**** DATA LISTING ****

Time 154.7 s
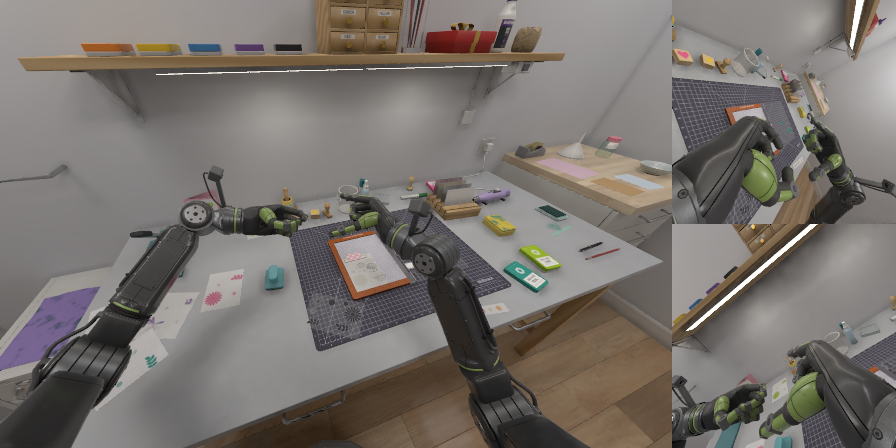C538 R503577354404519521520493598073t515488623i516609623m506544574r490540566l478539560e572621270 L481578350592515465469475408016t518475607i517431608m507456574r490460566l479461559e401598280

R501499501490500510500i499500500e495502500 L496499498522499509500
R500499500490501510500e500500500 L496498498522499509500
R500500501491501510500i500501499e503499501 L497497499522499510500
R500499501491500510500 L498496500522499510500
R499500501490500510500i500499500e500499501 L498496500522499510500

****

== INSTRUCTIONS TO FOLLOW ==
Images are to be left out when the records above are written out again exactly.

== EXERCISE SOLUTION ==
Time 154.7 s
C538 R503577354404519521520493598073t515488623i516609623m506544574r490540566l478539560e572621270 L481578350592515465469475408016t518475607i517431608m507456574r490460566l479461559e401598280

R501499501490500510500i499500500e495502500 L496499498522499509500
R500499500490501510500e500500500 L496498498522499509500
R500500501491501510500i500501499e503499501 L497497499522499510500
R500499501491500510500 L498496500522499510500
R499500501490500510500i500499500e500499501 L498496500522499510500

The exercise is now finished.